The king granted Geoffrey and Maud, and their heirs rights in the land of Meath held by her grandfather, Walter de Lacy by charter dated 8 August 1252. On 18 September 1254, the king granted them all the liberties and free customs in Meath which her grandfather had held; and they might issue their own writs in Meath according to the law and custom of Ireland. On 21 September 1252, they had livery of Trim Castle and a moiety of forty marcates of lands as the inheritance of Maud. They made Trim Castle their chief residence. Maud and Geoffrey jointly ruled and administered their estates together in an equal partnership. They later donated property to Dore Abbey.

In 1254, Maud accompanied Queen Eleanor to Gascony.

Maud's husband was a loyal supporter and favourite of Prince Edward who would in 1272 reign as King Edward I of England. Geoffrey fought with the Prince against Simon de Monfort at the Battle of Evesham, and it was at Ludlow Castle that Prince Edward was sheltered following his escape in May 1265 from Montfortian captivity.
Geoffrey was appointed Justiciar of Ireland by his friend and patron, the new king, Edward I in September 1273, a post he held until June 1276; however, he had little success against the Irish of Leinster. He was summoned to Parliament by writ as 1st Baron Geneville on 6 February 1299.

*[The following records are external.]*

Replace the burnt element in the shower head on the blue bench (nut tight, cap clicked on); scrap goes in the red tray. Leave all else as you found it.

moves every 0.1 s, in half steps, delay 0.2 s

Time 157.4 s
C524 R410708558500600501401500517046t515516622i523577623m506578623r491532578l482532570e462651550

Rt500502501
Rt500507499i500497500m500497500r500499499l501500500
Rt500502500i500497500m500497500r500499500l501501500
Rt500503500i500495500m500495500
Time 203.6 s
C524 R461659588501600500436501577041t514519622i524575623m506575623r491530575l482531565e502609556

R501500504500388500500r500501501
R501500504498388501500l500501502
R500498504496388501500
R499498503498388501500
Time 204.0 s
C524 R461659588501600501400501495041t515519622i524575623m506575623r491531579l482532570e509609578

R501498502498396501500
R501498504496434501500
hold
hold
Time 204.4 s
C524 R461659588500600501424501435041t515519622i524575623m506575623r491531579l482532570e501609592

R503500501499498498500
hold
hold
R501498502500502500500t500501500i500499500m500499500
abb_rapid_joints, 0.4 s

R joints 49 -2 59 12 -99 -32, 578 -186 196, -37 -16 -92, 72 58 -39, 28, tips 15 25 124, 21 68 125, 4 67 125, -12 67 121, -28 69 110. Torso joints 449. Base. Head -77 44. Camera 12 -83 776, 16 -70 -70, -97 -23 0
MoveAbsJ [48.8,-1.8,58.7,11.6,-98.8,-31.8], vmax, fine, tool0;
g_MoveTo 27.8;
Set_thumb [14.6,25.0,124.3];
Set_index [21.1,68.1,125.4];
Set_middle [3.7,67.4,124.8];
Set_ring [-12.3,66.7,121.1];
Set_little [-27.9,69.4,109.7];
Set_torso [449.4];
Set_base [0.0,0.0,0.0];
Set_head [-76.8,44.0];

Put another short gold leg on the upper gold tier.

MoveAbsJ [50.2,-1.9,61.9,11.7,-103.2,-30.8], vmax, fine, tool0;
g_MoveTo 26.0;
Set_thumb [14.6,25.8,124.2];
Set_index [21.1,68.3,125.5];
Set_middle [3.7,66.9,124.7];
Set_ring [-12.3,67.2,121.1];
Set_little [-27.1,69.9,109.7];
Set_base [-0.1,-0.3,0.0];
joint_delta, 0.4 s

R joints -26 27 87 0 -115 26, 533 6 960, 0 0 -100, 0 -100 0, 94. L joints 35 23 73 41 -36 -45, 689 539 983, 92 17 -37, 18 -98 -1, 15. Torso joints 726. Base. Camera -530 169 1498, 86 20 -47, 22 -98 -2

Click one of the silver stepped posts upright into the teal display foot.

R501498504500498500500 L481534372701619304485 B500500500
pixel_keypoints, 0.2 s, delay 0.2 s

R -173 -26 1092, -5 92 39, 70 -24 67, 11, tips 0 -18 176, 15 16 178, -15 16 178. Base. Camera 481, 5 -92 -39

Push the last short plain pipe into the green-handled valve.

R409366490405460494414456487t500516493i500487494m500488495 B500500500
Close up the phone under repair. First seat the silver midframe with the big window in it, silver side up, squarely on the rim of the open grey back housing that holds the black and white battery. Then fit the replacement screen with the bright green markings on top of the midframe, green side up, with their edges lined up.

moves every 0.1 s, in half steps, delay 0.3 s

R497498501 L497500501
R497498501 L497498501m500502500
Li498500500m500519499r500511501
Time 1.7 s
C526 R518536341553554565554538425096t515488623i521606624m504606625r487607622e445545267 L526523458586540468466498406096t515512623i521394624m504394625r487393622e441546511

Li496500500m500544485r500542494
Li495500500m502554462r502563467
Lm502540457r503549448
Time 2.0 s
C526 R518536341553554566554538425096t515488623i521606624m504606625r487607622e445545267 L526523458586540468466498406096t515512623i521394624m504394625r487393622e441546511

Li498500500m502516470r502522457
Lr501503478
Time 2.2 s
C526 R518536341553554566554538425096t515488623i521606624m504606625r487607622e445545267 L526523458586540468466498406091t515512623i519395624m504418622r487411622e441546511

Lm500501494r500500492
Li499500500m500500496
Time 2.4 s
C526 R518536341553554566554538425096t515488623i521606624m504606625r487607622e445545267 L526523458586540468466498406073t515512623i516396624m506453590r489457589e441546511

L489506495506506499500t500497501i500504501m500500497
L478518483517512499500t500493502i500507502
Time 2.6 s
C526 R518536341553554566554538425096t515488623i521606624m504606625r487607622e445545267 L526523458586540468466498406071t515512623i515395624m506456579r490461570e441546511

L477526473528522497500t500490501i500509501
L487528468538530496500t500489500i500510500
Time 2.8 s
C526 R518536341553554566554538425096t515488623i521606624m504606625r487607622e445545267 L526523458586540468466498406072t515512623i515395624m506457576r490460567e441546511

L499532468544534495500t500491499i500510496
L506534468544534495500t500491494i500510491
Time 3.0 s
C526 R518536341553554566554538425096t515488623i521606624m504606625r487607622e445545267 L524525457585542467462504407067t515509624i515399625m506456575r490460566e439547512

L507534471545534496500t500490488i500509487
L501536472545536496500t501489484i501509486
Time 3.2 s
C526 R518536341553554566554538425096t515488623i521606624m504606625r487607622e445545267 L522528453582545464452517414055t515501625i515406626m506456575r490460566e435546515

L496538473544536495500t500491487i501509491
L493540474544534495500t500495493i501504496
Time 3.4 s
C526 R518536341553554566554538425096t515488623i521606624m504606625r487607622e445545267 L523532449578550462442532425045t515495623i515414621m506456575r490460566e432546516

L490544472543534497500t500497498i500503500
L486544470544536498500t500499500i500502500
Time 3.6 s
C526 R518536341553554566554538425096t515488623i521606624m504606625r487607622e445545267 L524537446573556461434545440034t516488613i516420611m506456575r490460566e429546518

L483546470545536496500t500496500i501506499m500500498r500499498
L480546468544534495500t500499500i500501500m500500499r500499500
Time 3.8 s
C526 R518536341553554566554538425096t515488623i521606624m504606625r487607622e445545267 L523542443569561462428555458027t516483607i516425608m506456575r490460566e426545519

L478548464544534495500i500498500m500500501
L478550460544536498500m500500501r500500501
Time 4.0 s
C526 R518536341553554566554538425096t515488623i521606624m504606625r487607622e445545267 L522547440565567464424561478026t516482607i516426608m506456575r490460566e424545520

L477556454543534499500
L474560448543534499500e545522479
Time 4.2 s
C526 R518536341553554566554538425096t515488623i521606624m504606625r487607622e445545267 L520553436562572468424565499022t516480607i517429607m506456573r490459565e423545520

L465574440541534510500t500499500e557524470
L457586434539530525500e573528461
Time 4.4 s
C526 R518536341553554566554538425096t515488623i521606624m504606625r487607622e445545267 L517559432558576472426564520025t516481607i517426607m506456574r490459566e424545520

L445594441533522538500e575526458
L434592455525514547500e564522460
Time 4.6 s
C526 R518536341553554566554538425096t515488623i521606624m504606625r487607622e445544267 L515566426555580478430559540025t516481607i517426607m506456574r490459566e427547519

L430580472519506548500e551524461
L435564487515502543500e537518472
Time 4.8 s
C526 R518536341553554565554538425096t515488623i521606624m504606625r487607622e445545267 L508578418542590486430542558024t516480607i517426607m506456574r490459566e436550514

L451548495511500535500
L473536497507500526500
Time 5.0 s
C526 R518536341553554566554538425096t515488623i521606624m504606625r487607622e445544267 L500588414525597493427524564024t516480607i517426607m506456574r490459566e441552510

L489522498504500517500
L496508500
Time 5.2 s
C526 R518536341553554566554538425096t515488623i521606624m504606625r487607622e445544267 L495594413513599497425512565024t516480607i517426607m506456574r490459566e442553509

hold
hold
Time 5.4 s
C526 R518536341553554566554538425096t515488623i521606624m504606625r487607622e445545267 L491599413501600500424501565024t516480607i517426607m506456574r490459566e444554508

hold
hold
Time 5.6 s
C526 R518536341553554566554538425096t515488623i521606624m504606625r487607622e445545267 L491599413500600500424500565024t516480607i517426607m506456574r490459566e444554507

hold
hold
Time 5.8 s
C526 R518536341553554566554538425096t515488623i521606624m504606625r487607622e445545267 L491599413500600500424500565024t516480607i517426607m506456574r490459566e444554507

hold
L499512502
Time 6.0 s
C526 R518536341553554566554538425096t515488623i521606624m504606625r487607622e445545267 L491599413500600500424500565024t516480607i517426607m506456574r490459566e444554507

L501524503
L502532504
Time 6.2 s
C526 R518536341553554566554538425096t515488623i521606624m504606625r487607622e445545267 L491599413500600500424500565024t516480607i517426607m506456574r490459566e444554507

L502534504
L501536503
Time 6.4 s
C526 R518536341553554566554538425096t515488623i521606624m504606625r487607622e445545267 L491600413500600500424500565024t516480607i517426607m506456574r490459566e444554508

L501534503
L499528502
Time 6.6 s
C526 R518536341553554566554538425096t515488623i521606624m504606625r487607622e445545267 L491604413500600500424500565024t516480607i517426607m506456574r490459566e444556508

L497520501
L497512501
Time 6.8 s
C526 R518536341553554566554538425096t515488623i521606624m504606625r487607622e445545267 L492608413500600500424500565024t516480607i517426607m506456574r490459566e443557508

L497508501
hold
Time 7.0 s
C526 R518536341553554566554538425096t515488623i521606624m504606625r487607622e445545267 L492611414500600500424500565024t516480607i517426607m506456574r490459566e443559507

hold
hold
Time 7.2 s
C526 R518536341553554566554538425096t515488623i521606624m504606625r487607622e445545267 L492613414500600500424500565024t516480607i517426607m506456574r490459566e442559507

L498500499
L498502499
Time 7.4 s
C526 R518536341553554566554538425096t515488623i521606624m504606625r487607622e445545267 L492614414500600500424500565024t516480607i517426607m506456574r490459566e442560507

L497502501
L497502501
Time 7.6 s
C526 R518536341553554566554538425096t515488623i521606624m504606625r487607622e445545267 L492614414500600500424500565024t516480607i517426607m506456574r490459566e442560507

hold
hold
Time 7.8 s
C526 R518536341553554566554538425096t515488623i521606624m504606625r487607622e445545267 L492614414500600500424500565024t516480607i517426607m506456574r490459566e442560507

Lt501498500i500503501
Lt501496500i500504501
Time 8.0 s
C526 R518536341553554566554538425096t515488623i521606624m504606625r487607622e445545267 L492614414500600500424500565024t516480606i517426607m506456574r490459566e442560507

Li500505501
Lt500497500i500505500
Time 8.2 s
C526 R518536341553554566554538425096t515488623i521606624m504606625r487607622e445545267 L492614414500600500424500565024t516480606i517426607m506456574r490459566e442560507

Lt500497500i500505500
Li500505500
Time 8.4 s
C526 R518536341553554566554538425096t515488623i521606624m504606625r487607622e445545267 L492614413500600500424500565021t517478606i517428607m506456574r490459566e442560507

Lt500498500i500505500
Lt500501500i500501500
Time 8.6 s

Together Geoffrey and Maud had at least three children:
- Geoffrey de Geneville (died 1283)
- Sir Piers de Geneville, of Trim and Ludlow (1256- shortly before June 1292), who in his turn married in 1283 Jeanne of Lusignan, by whom he had three daughters, including Joan de Geneville, 2nd Baroness Geneville.
- Joan de Geneville, married Gerald FitzMaurice FitzGerald (died 1287).

==Later years==

In 1283, Maud gave all her lands in England and Wales to Piers, her second eldest son by Geoffrey. These included Ludlow Castle in Shropshire, and Walterstone Manor as well as all the knights' fees which she had held in England. That same year, her son Geoffrey died.

Maud was described as independent-minded, and she usually accompanied her husband on his numerous travels abroad, which included Rome where he was sent on a mission to Pope Nicholas IV in 1290. She was aged sixty at the time. Maud was highly protective of her properties, and always ready to enter into litigation at the slightest threat to her lands or privileges whether posed by family members, the Church, or the Dublin administration.

Maud died at Trim Castle on 11 April 1304 at the age of seventy-four. Her husband Geoffrey died ten years later. Their son Piers had died in 1292, leaving Joan as heiress-apparent to the estates and lordships. She succeeded as the suo jure 2nd Baroness Geneville on 21 October 1314.